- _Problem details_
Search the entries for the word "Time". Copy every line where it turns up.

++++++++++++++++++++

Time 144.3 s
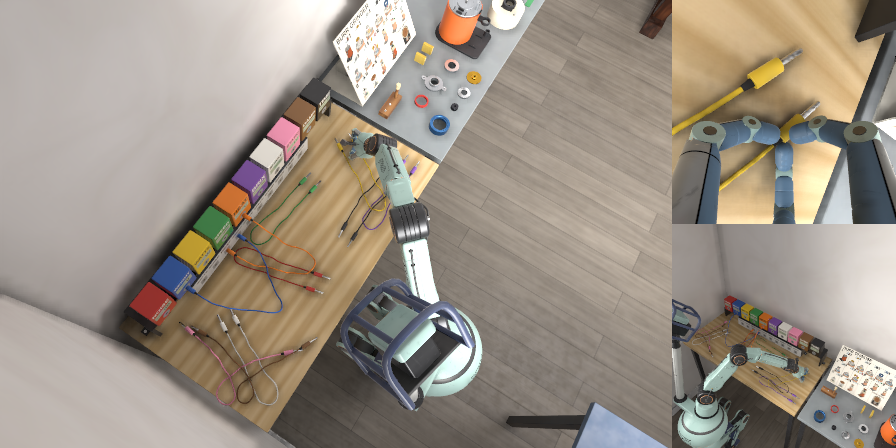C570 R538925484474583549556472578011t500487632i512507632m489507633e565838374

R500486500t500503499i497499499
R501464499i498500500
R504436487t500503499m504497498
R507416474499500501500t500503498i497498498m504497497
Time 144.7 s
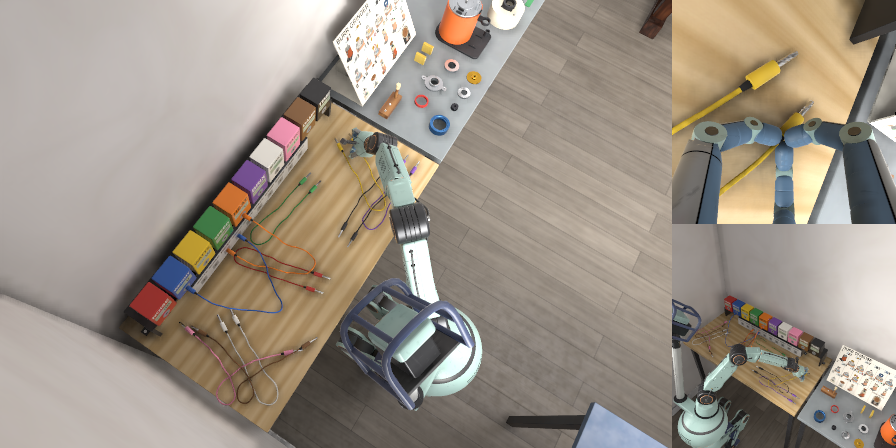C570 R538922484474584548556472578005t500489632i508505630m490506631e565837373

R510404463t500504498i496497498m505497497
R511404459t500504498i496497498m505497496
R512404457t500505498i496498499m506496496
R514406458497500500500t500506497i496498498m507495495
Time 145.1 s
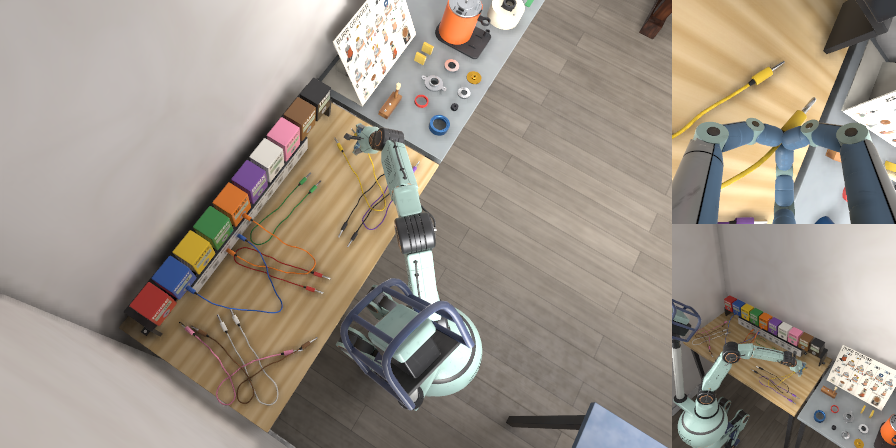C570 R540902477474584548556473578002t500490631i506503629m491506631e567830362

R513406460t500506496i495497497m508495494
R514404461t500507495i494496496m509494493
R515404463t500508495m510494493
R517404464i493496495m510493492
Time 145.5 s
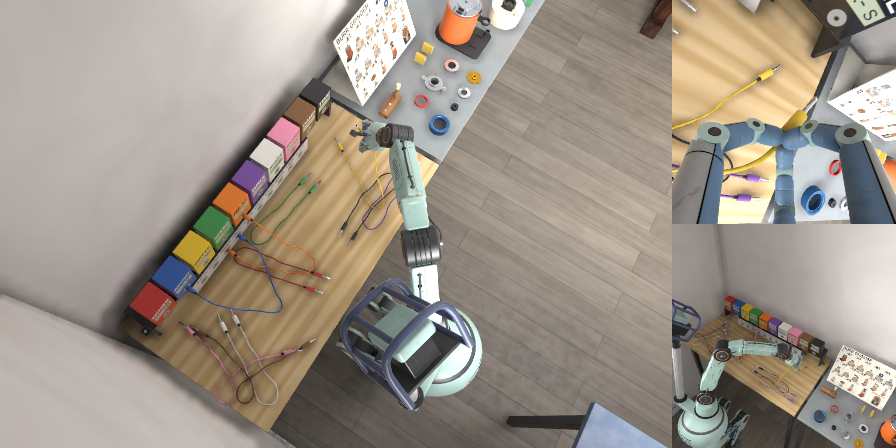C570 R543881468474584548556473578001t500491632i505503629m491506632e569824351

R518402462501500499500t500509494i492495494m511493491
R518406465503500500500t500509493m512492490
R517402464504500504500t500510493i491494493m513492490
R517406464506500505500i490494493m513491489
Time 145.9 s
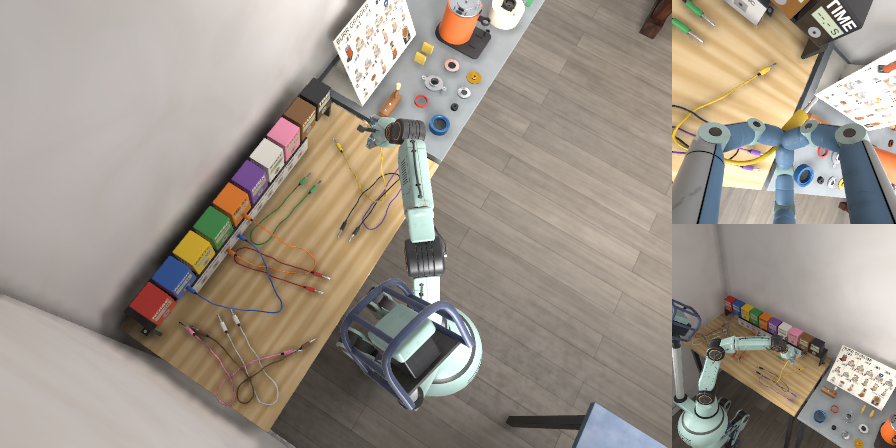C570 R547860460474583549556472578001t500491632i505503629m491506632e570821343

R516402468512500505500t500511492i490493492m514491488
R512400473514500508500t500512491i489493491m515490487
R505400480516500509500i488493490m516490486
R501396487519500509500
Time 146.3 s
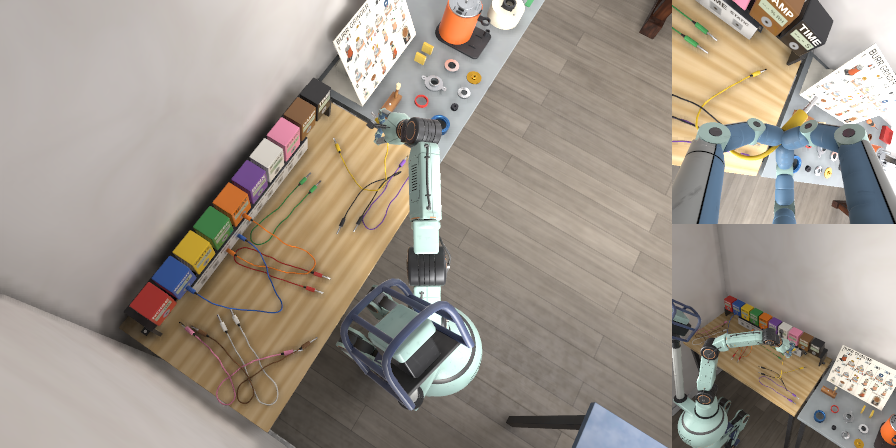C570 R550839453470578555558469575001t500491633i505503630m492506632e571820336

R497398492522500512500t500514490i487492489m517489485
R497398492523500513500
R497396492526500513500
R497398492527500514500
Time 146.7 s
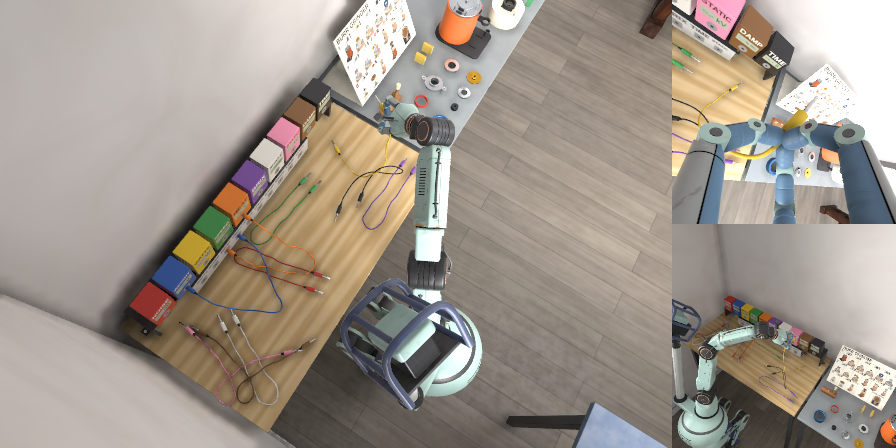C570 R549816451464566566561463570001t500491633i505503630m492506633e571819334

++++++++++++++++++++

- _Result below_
Time 144.3 s
Time 144.7 s
Time 145.1 s
Time 145.5 s
Time 145.9 s
Time 146.3 s
Time 146.7 s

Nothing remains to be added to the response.